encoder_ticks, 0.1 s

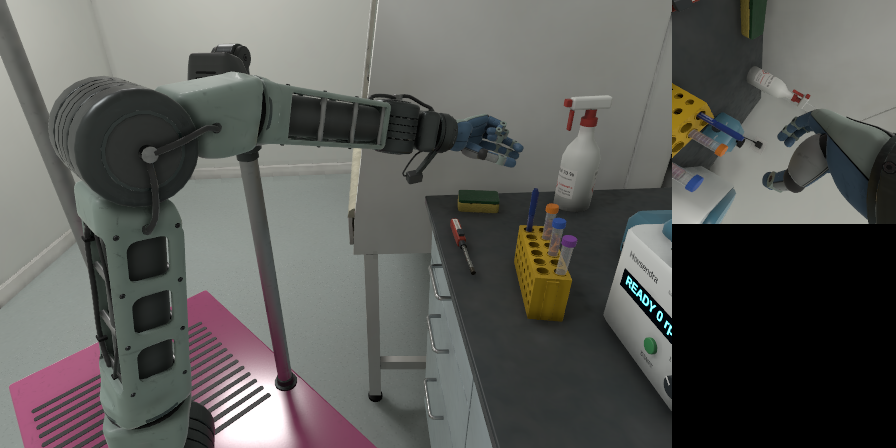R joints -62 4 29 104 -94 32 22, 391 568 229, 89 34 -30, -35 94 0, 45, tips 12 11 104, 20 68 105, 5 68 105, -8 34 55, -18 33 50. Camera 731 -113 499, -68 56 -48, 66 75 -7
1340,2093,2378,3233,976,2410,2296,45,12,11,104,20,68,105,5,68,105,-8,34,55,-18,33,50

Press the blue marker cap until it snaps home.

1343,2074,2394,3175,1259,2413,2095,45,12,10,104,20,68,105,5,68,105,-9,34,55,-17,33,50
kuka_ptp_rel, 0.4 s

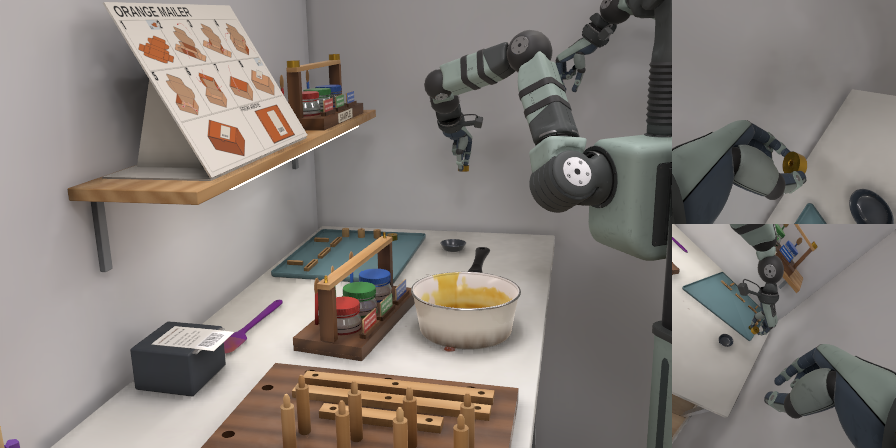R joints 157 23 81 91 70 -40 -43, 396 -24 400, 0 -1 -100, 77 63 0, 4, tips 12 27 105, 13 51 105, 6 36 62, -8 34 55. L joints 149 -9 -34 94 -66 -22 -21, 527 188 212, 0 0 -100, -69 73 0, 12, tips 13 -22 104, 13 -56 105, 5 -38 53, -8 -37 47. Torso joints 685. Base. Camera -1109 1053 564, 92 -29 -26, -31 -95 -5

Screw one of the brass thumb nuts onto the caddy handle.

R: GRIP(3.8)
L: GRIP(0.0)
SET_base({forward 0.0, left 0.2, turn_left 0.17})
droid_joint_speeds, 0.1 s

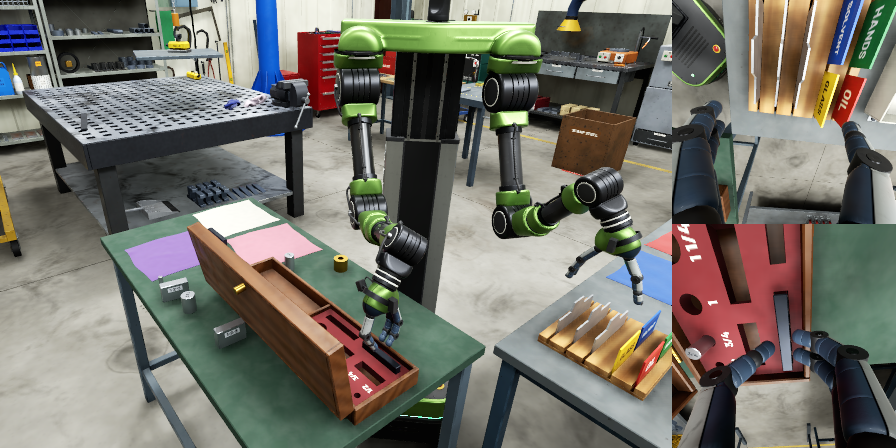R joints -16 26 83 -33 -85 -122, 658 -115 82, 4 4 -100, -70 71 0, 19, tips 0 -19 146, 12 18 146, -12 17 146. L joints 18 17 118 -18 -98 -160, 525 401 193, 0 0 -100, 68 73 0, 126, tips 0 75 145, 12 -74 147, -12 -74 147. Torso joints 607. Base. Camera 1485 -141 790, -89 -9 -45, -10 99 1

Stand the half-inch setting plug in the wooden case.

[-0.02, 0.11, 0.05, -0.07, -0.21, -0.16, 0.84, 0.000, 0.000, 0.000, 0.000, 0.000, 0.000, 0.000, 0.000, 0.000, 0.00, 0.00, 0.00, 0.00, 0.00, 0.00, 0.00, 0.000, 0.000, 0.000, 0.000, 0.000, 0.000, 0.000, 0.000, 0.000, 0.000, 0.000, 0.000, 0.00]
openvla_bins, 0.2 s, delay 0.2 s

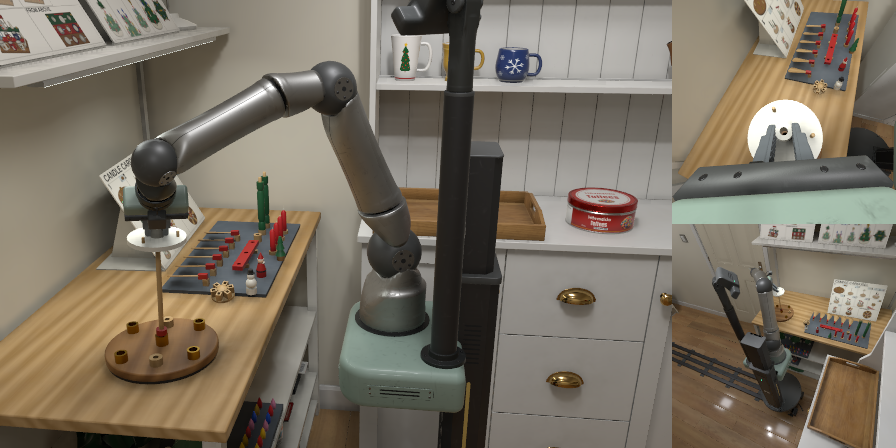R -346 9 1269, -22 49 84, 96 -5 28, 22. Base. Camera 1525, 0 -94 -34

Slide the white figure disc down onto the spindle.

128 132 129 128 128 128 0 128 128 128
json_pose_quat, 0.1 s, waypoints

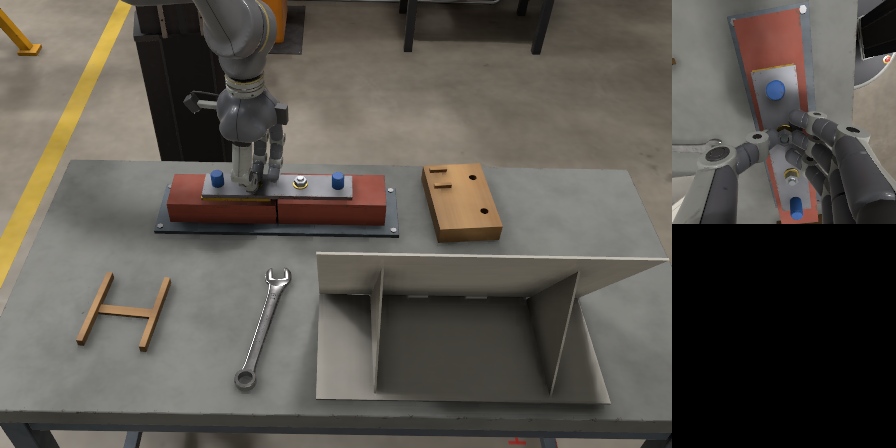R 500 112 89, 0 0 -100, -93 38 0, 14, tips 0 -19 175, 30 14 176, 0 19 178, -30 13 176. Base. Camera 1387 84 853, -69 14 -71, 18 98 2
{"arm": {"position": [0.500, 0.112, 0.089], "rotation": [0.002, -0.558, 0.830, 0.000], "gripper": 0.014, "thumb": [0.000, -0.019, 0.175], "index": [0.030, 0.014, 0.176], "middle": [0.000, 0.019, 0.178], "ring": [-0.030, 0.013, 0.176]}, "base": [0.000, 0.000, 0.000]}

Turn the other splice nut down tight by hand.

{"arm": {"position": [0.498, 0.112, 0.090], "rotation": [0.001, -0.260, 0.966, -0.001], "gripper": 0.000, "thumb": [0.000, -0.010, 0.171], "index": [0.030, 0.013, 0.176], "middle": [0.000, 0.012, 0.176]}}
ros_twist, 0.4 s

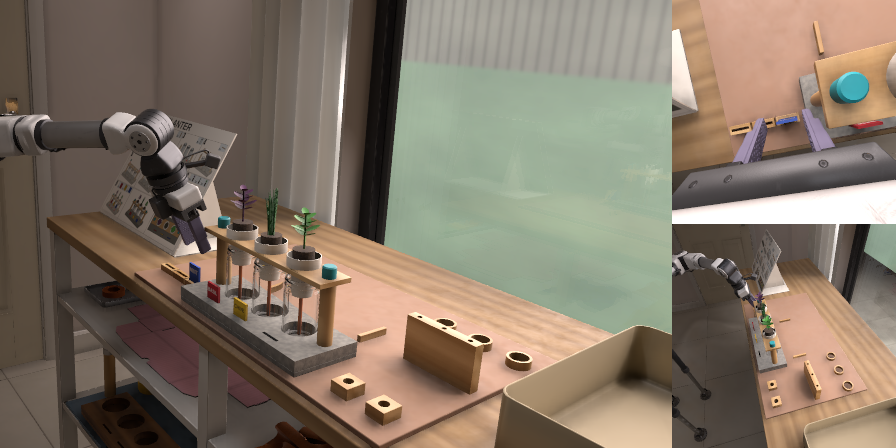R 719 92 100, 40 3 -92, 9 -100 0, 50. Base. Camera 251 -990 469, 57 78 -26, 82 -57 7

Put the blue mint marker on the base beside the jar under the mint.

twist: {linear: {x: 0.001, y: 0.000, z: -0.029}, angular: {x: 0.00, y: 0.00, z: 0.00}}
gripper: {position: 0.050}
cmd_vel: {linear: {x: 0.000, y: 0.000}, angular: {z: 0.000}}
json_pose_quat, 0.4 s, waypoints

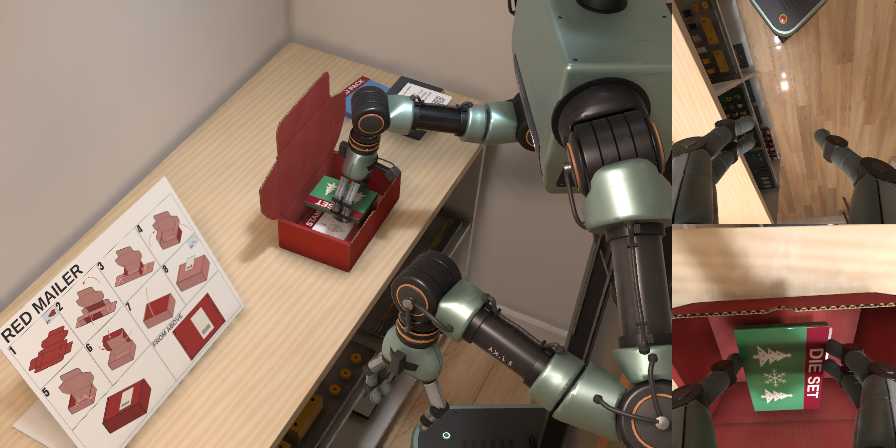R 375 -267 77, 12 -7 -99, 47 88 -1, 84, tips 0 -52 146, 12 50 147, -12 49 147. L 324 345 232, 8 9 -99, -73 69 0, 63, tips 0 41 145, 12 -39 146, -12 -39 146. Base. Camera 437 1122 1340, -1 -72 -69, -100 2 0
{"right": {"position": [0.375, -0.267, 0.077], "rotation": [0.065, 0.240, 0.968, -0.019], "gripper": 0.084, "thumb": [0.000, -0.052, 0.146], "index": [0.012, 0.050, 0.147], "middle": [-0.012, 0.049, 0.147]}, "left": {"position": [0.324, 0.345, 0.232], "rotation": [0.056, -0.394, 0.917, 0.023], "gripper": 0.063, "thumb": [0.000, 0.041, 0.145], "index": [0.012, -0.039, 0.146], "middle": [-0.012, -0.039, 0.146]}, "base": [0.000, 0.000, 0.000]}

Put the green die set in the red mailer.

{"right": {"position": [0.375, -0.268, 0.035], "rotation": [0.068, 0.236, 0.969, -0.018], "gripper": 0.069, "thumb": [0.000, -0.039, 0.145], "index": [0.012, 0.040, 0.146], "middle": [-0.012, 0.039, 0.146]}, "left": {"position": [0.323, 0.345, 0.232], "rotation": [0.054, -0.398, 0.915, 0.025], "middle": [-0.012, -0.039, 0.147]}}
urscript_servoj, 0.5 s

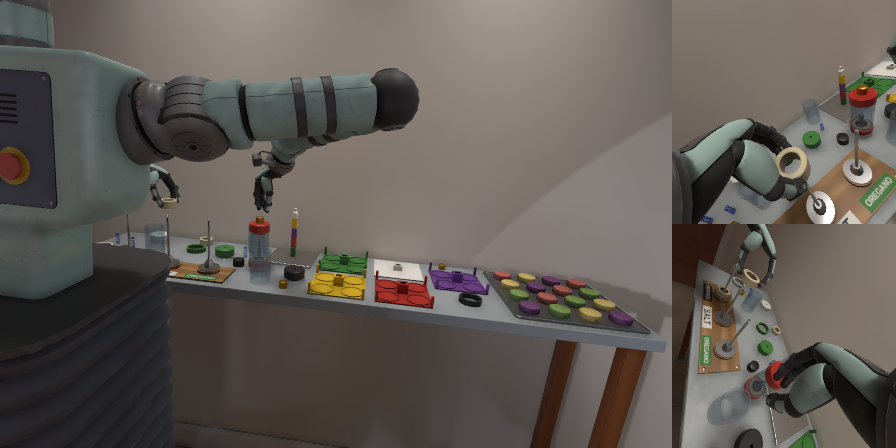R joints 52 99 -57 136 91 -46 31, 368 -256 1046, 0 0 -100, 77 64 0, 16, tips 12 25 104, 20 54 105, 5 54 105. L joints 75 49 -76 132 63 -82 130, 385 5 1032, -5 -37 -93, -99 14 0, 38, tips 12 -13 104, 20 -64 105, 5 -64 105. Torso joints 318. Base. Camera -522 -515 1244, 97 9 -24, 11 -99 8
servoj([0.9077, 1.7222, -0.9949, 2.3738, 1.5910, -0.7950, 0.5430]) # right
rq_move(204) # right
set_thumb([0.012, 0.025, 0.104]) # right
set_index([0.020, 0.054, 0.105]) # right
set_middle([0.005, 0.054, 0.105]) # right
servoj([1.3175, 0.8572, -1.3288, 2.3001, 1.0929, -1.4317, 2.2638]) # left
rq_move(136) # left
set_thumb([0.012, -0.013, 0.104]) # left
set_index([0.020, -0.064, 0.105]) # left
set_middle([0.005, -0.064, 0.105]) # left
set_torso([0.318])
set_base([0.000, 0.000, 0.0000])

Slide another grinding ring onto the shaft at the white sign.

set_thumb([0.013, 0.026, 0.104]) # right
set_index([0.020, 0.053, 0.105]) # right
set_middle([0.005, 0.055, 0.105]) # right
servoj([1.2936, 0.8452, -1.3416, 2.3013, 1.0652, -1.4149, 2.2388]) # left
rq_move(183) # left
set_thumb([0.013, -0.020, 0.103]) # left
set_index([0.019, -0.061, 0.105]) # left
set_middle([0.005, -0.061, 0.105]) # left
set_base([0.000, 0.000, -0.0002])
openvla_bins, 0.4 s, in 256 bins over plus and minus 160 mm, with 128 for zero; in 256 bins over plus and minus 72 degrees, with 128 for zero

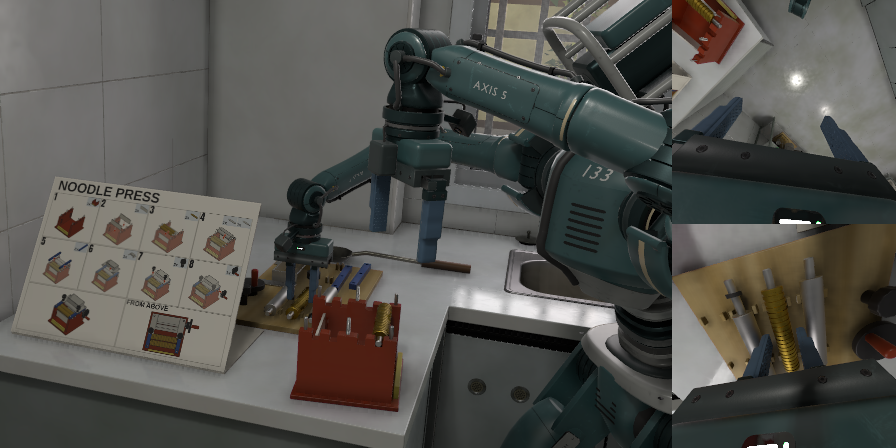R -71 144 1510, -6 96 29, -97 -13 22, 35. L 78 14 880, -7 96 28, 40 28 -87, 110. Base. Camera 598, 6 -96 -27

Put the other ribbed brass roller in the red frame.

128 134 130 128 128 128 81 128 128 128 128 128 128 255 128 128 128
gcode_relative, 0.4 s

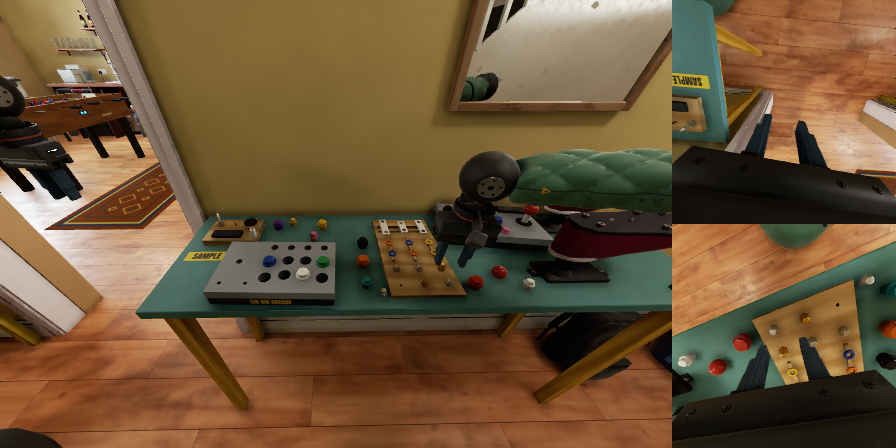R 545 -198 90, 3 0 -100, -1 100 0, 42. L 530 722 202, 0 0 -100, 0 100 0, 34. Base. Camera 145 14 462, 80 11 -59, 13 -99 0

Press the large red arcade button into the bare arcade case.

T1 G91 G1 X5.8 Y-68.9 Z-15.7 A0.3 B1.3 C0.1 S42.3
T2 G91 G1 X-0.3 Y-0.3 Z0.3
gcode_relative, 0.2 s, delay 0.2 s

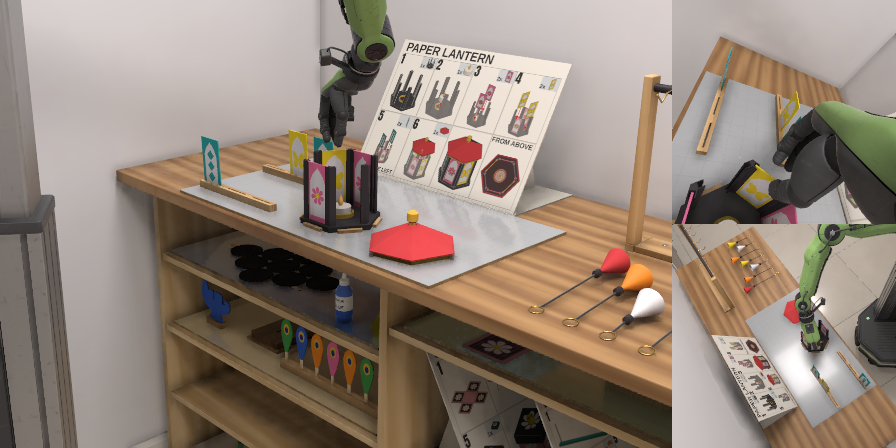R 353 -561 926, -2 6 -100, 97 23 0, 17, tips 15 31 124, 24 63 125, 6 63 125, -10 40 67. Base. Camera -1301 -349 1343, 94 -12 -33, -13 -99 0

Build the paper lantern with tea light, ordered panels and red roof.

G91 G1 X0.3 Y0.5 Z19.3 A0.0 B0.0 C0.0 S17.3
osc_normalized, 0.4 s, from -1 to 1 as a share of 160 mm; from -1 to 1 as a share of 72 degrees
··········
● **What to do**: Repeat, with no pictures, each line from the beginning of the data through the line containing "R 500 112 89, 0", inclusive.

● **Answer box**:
encoder_ticks, 0.1 s

R joints -62 4 29 104 -94 32 22, 391 568 229, 89 34 -30, -35 94 0, 45, tips 12 11 104, 20 68 105, 5 68 105, -8 34 55, -18 33 50. Camera 731 -113 499, -68 56 -48, 66 75 -7
1340,2093,2378,3233,976,2410,2296,45,12,11,104,20,68,105,5,68,105,-8,34,55,-18,33,50

Press the blue marker cap until it snaps home.

1343,2074,2394,3175,1259,2413,2095,45,12,10,104,20,68,105,5,68,105,-9,34,55,-17,33,50
kuka_ptp_rel, 0.4 s

R joints 157 23 81 91 70 -40 -43, 396 -24 400, 0 -1 -100, 77 63 0, 4, tips 12 27 105, 13 51 105, 6 36 62, -8 34 55. L joints 149 -9 -34 94 -66 -22 -21, 527 188 212, 0 0 -100, -69 73 0, 12, tips 13 -22 104, 13 -56 105, 5 -38 53, -8 -37 47. Torso joints 685. Base. Camera -1109 1053 564, 92 -29 -26, -31 -95 -5

Screw one of the brass thumb nuts onto the caddy handle.

R: GRIP(3.8)
L: GRIP(0.0)
SET_base({forward 0.0, left 0.2, turn_left 0.17})
droid_joint_speeds, 0.1 s

R joints -16 26 83 -33 -85 -122, 658 -115 82, 4 4 -100, -70 71 0, 19, tips 0 -19 146, 12 18 146, -12 17 146. L joints 18 17 118 -18 -98 -160, 525 401 193, 0 0 -100, 68 73 0, 126, tips 0 75 145, 12 -74 147, -12 -74 147. Torso joints 607. Base. Camera 1485 -141 790, -89 -9 -45, -10 99 1

Stand the half-inch setting plug in the wooden case.

[-0.02, 0.11, 0.05, -0.07, -0.21, -0.16, 0.84, 0.000, 0.000, 0.000, 0.000, 0.000, 0.000, 0.000, 0.000, 0.000, 0.00, 0.00, 0.00, 0.00, 0.00, 0.00, 0.00, 0.000, 0.000, 0.000, 0.000, 0.000, 0.000, 0.000, 0.000, 0.000, 0.000, 0.000, 0.000, 0.00]
openvla_bins, 0.2 s, delay 0.2 s

R -346 9 1269, -22 49 84, 96 -5 28, 22. Base. Camera 1525, 0 -94 -34

Slide the white figure disc down onto the spindle.

128 132 129 128 128 128 0 128 128 128
json_pose_quat, 0.1 s, waypoints

R 500 112 89, 0 0 -100, -93 38 0, 14, tips 0 -19 175, 30 14 176, 0 19 178, -30 13 176. Base. Camera 1387 84 853, -69 14 -71, 18 98 2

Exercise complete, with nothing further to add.